ゲーム作品『神を継ぐ少女』では、本作の一連の事件を仕組んだ黒幕として、事件の後始末の為に登場する。その事実を知り激昂したエルリック兄弟をあしらい、マスタングやアームストロングの嘆願を受けて「ただの冗談だろう」と笑いながら彼等を見逃した。
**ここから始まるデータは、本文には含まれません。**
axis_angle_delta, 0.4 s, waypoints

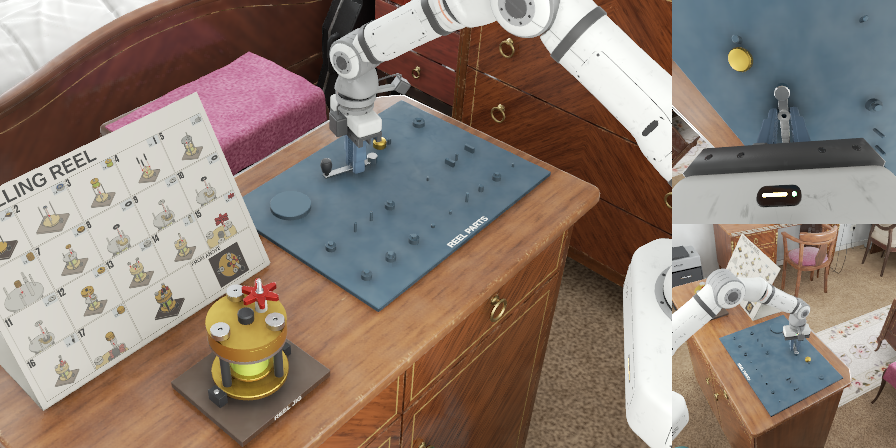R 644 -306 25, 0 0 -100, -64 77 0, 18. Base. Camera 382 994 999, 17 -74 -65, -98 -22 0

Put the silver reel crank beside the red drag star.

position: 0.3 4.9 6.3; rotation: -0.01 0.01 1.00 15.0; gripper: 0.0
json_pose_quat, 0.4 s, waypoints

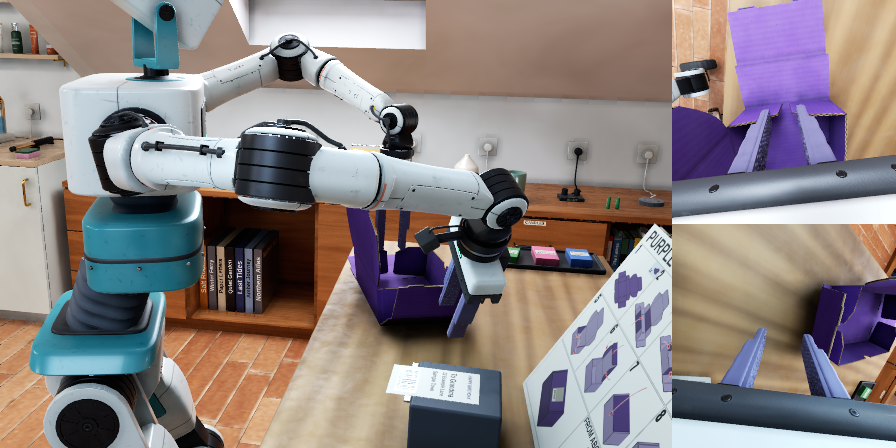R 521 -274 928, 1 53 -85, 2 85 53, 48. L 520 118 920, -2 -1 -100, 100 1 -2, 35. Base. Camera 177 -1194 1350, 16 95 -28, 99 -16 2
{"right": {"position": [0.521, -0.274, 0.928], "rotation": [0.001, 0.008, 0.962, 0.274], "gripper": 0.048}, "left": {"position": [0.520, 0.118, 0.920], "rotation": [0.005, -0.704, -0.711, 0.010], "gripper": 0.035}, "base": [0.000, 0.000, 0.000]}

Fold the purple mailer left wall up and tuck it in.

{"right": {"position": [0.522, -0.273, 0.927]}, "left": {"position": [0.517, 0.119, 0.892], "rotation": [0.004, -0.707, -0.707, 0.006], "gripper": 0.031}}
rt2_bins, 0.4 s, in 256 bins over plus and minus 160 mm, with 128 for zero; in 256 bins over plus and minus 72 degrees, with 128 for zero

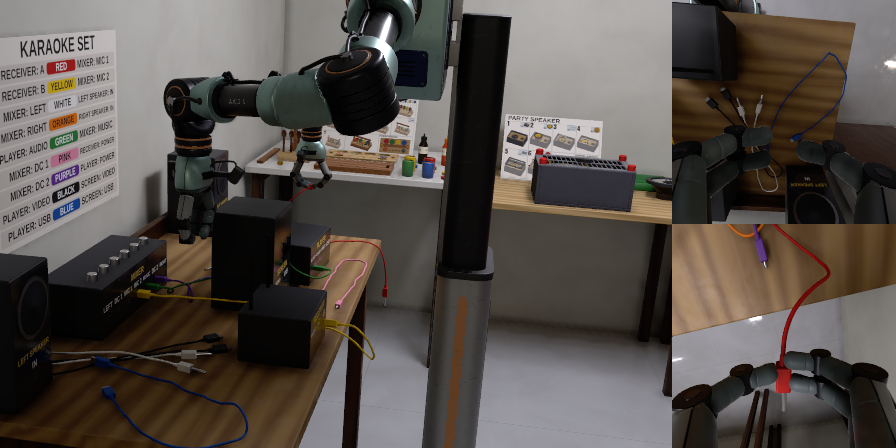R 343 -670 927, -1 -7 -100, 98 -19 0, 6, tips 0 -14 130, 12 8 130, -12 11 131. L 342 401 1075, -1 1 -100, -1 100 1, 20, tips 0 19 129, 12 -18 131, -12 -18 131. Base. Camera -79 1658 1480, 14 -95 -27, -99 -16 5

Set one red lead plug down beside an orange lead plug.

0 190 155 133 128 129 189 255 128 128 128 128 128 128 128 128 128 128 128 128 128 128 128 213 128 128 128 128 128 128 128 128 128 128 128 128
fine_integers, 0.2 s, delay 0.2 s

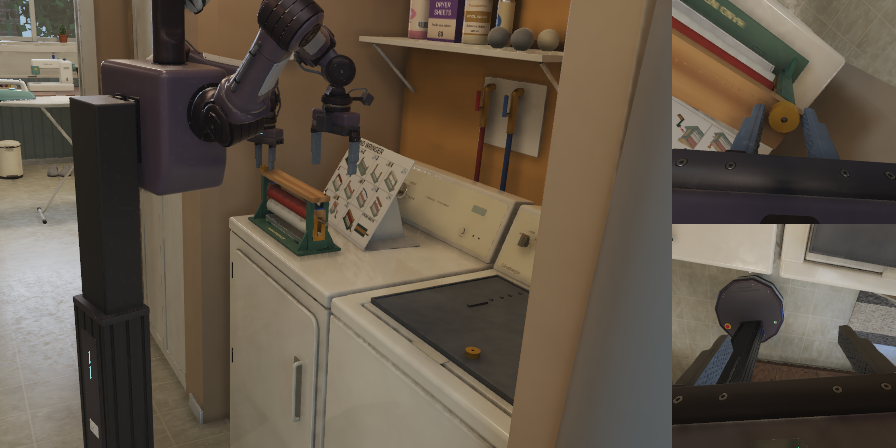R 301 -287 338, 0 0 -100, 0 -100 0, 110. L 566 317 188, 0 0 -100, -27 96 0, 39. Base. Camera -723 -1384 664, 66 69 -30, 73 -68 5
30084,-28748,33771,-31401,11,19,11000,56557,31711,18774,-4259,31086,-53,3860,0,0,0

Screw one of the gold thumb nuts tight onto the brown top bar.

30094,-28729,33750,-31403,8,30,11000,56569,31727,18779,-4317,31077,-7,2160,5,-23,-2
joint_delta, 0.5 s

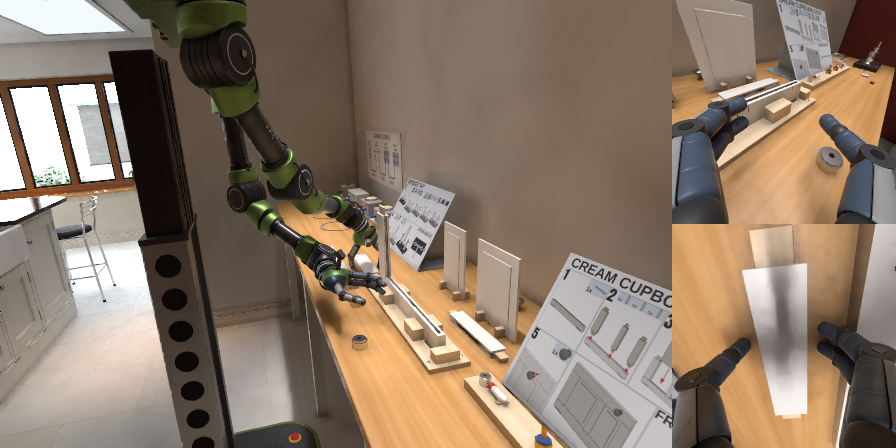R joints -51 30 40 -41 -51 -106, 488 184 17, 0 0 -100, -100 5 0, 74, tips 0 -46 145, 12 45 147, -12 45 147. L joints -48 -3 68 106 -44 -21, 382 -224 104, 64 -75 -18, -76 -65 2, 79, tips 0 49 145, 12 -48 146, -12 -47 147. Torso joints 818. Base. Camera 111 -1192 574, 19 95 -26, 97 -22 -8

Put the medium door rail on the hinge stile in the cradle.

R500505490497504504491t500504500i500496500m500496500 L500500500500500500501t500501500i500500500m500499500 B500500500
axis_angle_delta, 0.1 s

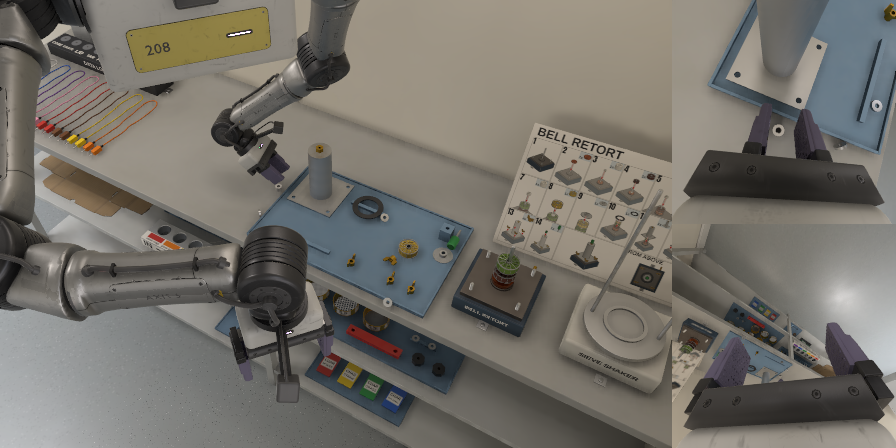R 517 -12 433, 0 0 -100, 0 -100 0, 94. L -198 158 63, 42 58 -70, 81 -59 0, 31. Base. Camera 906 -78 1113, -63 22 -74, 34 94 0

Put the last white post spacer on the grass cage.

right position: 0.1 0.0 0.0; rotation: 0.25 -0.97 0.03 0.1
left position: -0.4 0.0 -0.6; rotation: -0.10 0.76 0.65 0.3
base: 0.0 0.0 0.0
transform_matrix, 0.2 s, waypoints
その後彼の指示で動いていた北方司令部の司令を口封じで抹殺し、それをテロの際に死んだものとして偽装した。
シャンバラを征く者
劇場版『シャンバラを征く者』では、実在のドイツの映画監督フリッツ・ラングが、もう一つの世界側のブラッドレイ(正確にはそのベースとなった人間)として登場した。
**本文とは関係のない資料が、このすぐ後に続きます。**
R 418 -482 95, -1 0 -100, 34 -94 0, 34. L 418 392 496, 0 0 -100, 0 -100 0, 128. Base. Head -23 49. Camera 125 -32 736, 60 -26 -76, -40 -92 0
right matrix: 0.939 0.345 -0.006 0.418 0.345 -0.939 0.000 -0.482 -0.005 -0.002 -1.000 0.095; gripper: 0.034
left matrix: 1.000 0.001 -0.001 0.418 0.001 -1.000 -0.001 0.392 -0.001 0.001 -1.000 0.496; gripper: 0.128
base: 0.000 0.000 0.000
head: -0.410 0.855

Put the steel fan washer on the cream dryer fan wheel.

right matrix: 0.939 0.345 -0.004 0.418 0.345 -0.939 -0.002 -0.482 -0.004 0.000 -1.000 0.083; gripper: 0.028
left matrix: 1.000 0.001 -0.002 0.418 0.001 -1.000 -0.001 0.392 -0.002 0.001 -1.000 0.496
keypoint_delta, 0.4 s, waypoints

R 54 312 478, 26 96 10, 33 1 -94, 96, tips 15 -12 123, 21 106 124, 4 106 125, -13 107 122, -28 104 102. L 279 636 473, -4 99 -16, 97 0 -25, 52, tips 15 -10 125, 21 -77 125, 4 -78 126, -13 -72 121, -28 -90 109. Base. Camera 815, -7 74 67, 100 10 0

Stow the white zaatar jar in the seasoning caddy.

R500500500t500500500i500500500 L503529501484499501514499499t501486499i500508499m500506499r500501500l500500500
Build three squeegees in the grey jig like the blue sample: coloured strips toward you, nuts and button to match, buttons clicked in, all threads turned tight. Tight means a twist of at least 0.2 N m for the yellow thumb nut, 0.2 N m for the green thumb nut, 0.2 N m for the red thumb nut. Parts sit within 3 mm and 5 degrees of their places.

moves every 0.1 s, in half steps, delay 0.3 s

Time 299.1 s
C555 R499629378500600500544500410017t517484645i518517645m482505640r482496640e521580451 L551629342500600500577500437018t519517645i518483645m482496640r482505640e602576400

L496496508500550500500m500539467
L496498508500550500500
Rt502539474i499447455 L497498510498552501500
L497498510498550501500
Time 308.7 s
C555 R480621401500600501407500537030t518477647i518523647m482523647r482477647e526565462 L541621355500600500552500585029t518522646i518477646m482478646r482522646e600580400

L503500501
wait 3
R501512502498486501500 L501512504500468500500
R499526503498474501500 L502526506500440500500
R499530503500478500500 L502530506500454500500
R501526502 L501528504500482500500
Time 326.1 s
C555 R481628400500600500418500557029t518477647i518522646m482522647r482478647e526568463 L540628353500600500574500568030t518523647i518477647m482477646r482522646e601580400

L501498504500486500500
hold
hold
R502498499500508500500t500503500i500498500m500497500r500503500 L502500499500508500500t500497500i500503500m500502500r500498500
ただし、ラングの当時の年齢は32歳であり、60歳のブラッドレイより全然若いのだが、現実で男性だったエッカルトが若い女性になっているなど、劇場版の世界が現実ともやや異なる世界である事を表現している。
ユダヤ系の人種である彼は、作中の独裁者アドルフ・ヒトラー率いるナチスが支配するドイツでは迫害対象であり、妻がナチスの有力者である関係で彼自身は見逃されているものの、そんな現実世界に失望して映画作りに打ち込んでいる。
ブラッドレイが原作・アニメ共に軍事国家を築き、他民族を侵略・弾圧した独裁者自身である事を考えると、かなり皮肉な設定だと言える(そもそもブラッドレイが行ったイシュヴァール人虐殺は、ナチスのユダヤ人虐殺も元ネタになっていると思われる)。
軍事国家を支配する独裁者と、それに虐げられた被支配者層の人間という真逆の立場なので、原作及び2003年版のブラッドレイがリアリストなのに対して、彼の方は現実逃避気味に映画製作に打ち込んでいる人物であるなど、両者の根本的な部分はむしろあらゆる点で真逆である。
そもそも彼は、あくまで「ホムンクルスであるブラッドレイのベースとなった人間の同一人物」である為、厳密にはブラッドレイ自身とは全くの別人である(ホムンクルスと元になった人間はあくまでも別人に過ぎない)。他にもラストのオリジナルの同一人物も映画の最後に登場している。
03年版アニメの終盤は、「右腕を機械化して人造人間を生み出した」というエドワードの行動からか、随所にラングの作品「メトロポリス」のオマージュが盛り込まれている。
映画の舞台である戦間期のドイツという時代も、同作の制作直後であり、恐らくラングの登場もそうしたオマージュ要素の1つであると考えられる。